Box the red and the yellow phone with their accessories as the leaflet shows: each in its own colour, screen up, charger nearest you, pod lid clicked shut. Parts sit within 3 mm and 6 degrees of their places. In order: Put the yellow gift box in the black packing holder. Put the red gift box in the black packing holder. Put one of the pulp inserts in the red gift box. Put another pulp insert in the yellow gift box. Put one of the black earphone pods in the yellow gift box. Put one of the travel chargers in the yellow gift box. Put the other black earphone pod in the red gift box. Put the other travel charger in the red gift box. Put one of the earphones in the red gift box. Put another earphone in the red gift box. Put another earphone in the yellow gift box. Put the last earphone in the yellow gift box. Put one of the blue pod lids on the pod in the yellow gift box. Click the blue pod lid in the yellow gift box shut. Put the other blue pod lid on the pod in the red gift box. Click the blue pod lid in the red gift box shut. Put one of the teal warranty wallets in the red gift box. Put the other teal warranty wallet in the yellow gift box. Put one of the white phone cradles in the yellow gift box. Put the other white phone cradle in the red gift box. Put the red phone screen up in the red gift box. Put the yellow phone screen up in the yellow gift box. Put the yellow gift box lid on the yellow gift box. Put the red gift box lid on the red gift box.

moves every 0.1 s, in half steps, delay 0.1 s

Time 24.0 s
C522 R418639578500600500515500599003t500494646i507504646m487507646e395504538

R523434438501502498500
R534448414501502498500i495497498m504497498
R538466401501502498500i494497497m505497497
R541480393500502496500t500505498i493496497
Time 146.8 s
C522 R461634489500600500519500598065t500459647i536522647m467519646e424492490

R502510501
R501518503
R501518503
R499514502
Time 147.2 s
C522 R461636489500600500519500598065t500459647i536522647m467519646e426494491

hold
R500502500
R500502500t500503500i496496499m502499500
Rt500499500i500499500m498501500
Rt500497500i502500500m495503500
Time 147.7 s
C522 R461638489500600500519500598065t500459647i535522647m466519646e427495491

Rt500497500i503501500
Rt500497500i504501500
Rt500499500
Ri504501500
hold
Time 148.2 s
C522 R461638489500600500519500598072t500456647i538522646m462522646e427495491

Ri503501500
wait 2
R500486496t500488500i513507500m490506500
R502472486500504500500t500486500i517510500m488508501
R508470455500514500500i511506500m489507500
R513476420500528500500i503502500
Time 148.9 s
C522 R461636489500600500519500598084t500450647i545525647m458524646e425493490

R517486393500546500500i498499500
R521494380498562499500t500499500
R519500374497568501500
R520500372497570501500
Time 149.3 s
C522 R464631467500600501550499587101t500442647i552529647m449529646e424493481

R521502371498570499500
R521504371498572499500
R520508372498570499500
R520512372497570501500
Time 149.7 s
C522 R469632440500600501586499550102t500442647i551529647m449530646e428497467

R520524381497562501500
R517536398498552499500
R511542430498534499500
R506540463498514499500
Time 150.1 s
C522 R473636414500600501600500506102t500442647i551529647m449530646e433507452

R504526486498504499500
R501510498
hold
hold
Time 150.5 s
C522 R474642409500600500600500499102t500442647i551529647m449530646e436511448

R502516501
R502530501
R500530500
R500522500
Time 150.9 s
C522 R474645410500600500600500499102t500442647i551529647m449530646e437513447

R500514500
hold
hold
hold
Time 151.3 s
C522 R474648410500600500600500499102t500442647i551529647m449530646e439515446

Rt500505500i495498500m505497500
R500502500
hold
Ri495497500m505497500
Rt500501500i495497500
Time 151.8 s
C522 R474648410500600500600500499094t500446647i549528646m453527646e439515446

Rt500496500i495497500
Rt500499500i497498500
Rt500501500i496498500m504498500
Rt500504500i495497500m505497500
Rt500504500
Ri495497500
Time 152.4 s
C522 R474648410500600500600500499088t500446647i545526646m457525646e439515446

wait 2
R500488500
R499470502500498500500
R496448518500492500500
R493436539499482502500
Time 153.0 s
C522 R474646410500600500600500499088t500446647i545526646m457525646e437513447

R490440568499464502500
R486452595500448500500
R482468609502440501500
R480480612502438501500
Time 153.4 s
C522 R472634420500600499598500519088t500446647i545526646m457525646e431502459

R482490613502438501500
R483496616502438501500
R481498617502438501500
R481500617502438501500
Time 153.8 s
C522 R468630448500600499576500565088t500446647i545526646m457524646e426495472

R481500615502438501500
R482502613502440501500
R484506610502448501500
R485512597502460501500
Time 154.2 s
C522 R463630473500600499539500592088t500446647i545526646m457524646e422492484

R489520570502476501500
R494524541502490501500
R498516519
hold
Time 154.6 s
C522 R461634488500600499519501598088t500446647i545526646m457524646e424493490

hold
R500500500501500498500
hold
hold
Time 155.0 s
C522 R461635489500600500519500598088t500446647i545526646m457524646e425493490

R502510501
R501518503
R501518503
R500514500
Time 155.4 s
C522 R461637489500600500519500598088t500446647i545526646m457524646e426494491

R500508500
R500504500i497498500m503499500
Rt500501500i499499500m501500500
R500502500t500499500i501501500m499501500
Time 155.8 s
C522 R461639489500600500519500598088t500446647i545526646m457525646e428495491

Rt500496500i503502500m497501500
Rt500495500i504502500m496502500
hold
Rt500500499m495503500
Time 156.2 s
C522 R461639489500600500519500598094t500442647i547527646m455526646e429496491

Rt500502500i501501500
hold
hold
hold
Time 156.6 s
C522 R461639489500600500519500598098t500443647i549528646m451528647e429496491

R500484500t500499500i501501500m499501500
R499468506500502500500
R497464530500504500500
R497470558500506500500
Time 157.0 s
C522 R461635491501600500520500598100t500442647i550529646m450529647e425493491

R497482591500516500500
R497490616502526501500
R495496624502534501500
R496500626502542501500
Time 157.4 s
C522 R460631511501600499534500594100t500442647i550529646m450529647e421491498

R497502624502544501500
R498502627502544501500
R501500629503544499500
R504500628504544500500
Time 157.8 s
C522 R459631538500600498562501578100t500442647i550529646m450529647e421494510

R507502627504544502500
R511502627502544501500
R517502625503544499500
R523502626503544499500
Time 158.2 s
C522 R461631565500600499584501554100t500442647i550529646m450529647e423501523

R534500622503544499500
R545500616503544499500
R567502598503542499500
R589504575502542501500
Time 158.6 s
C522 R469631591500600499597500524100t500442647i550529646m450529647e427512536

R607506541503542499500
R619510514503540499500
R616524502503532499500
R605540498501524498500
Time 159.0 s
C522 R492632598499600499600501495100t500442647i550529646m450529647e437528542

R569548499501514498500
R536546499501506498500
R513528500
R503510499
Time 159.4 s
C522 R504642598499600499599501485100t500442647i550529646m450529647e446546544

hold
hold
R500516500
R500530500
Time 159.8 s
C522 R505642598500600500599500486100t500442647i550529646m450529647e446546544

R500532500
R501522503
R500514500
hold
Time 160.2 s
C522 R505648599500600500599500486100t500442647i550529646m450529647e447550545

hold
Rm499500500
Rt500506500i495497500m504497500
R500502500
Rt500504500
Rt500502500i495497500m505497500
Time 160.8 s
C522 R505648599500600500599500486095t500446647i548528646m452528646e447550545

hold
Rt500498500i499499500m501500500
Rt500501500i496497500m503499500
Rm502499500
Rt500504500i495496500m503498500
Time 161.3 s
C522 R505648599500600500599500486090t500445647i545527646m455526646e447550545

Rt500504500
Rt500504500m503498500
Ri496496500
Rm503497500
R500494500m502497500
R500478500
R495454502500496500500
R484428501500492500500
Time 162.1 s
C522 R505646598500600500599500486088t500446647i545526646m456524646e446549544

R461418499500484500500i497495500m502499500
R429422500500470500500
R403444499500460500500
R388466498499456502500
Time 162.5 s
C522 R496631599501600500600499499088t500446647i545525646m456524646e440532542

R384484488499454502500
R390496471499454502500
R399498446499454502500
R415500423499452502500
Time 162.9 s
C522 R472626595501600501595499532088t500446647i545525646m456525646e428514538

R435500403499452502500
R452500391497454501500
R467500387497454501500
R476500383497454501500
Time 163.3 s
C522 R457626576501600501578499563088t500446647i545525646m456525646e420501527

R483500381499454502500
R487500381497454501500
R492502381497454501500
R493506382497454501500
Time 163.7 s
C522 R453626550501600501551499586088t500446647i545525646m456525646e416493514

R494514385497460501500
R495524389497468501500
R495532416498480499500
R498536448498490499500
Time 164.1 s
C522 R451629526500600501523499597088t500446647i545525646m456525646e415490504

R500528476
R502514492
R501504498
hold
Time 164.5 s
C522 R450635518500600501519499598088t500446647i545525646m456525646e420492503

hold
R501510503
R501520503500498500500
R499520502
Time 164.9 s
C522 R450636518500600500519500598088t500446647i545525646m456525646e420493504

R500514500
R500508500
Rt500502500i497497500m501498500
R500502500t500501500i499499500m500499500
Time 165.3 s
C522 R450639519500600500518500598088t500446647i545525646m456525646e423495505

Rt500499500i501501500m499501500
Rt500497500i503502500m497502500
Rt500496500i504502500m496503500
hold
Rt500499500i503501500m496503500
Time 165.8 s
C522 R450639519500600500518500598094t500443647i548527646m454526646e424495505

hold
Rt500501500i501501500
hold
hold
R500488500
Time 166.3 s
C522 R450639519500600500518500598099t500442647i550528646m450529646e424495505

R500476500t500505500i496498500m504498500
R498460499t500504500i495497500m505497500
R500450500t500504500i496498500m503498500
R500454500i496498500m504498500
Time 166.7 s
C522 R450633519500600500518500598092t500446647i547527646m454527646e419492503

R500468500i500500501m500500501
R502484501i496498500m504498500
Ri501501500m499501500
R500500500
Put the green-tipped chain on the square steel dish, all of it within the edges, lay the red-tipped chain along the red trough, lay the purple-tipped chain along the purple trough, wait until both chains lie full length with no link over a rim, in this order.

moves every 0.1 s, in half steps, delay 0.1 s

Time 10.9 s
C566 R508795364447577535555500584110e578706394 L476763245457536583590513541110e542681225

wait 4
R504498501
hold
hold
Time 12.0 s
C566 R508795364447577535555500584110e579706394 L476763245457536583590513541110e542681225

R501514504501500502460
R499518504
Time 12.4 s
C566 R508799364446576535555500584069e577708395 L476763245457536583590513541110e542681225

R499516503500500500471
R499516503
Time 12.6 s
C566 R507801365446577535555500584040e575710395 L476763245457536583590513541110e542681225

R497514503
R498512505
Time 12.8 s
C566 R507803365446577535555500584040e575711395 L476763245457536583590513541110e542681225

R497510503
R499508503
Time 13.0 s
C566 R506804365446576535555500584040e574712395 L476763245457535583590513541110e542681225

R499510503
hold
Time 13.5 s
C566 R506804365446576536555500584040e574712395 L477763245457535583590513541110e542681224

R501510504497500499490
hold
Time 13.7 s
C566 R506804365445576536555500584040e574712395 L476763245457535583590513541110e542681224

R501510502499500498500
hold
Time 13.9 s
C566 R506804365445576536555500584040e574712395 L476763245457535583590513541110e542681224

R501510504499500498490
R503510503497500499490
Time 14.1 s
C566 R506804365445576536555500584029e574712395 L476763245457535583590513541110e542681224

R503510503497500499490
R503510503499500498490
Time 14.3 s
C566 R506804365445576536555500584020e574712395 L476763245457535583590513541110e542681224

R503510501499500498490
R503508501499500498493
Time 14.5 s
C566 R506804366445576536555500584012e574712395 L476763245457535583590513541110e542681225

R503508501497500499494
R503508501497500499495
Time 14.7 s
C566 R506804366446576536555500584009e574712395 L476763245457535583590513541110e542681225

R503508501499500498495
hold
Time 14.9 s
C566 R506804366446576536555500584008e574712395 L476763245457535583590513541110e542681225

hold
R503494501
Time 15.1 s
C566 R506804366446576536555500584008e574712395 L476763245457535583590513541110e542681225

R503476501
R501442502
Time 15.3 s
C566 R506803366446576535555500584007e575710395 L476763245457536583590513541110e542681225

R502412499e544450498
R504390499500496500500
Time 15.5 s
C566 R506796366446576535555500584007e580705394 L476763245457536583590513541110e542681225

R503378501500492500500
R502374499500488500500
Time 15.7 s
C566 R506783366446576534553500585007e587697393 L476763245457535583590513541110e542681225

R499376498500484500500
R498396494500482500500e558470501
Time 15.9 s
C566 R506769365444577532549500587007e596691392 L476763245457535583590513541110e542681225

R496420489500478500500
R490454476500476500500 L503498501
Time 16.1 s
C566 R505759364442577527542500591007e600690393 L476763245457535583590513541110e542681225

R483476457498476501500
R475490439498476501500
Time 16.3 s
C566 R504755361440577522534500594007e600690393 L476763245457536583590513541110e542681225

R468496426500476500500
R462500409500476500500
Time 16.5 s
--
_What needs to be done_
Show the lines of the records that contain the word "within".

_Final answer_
Box the red and the yellow phone with their accessories as the leaflet shows: each in its own colour, screen up, charger nearest you, pod lid clicked shut. Parts sit within 3 mm and 6 degrees of their places. In order: Put the yellow gift box in the black packing holder. Put the red gift box in the black packing holder. Put one of the pulp inserts in the red gift box. Put another pulp insert in the yellow gift box. Put one of the black earphone pods in the yellow gift box. Put one of the travel chargers in the yellow gift box. Put the other black earphone pod in the red gift box. Put the other travel charger in the red gift box. Put one of the earphones in the red gift box. Put another earphone in the red gift box. Put another earphone in the yellow gift box. Put the last earphone in the yellow gift box. Put one of the blue pod lids on the pod in the yellow gift box. Click the blue pod lid in the yellow gift box shut. Put the other blue pod lid on the pod in the red gift box. Click the blue pod lid in the red gift box shut. Put one of the teal warranty wallets in the red gift box. Put the other teal warranty wallet in the yellow gift box. Put one of the white phone cradles in the yellow gift box. Put the other white phone cradle in the red gift box. Put the red phone screen up in the red gift box. Put the yellow phone screen up in the yellow gift box. Put the yellow gift box lid on the yellow gift box. Put the red gift box lid on the red gift box.
Put the green-tipped chain on the square steel dish, all of it within the edges, lay the red-tipped chain along the red trough, lay the purple-tipped chain along the purple trough, wait until both chains lie full length with no link over a rim, in this order.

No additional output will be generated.